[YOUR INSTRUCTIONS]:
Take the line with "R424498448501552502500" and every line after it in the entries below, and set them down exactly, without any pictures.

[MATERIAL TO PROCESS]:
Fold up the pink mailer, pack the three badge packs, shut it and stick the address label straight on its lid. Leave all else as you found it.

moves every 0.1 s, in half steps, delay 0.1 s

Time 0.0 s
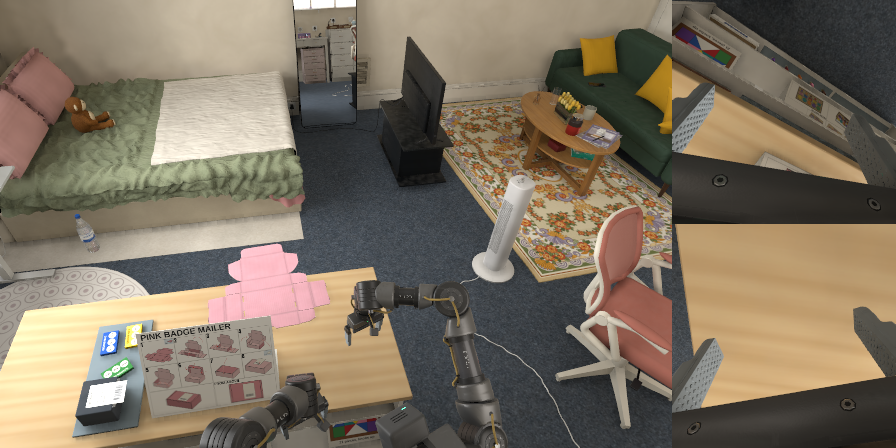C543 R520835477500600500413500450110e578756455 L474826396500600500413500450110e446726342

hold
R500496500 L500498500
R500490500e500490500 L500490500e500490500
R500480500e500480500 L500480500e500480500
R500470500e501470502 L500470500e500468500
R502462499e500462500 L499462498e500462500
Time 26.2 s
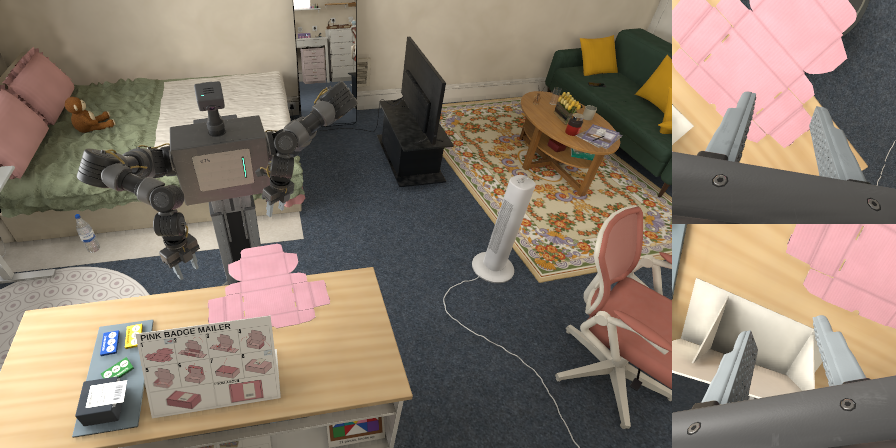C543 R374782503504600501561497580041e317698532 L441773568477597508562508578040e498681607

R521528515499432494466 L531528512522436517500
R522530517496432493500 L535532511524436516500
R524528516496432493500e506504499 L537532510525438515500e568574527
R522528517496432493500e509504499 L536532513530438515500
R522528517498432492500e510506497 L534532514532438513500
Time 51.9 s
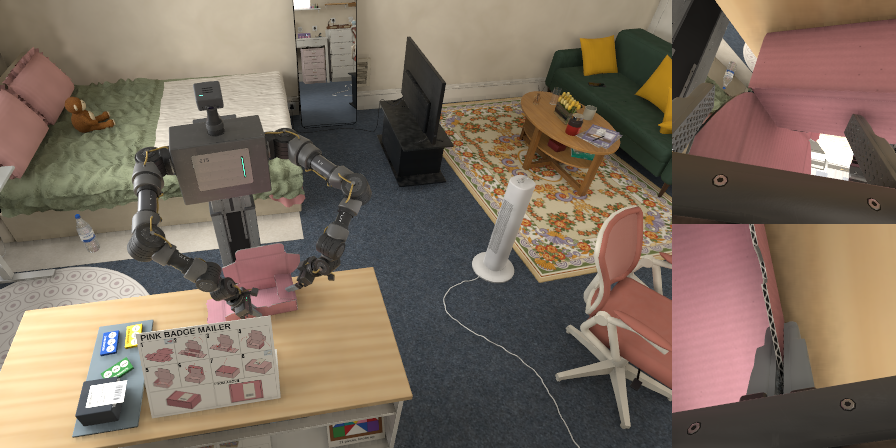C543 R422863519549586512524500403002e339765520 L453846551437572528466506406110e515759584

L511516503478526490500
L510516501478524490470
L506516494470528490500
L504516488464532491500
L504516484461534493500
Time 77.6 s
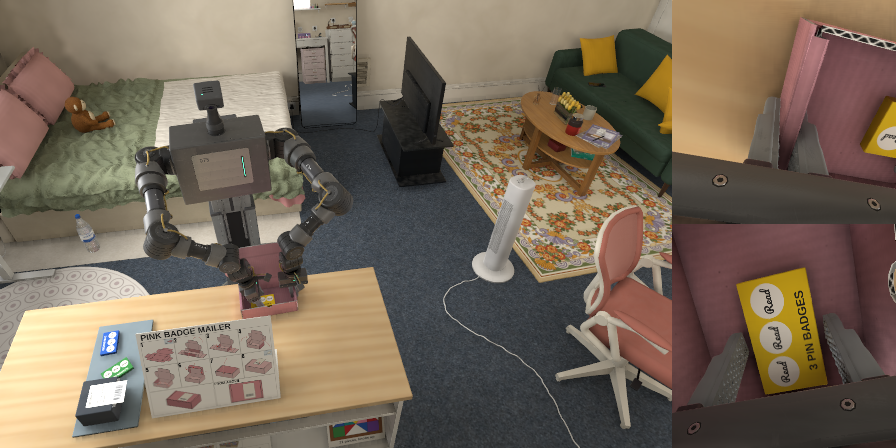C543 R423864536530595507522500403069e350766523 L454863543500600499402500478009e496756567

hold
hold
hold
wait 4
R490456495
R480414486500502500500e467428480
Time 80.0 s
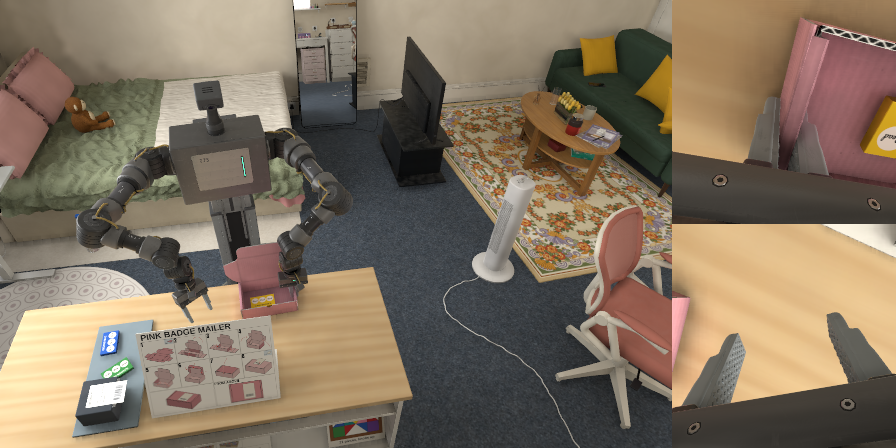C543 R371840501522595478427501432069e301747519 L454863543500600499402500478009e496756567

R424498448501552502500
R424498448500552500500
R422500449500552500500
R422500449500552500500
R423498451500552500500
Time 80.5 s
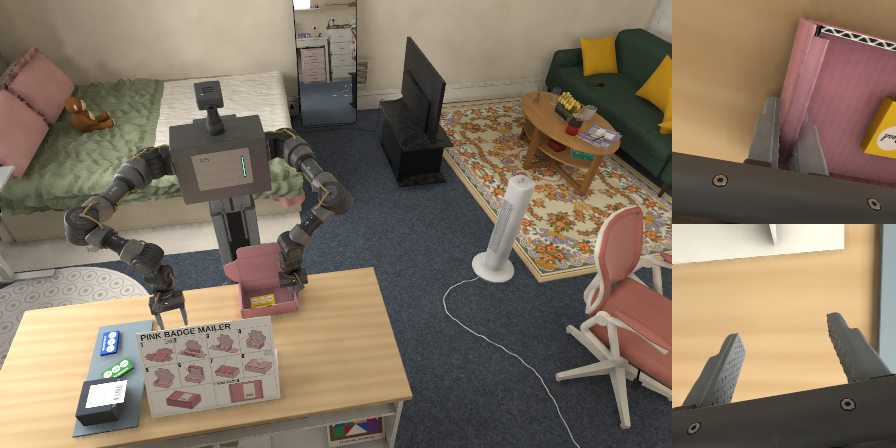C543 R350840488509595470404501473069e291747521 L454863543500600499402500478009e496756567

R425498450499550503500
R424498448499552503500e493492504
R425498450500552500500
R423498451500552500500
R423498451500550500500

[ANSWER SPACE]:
R424498448501552502500
R424498448500552500500
R422500449500552500500
R422500449500552500500
R423498451500552500500
Time 80.5 s
C543 R350840488509595470404501473069e291747521 L454863543500600499402500478009e496756567

R425498450499550503500
R424498448499552503500e493492504
R425498450500552500500
R423498451500552500500
R423498451500550500500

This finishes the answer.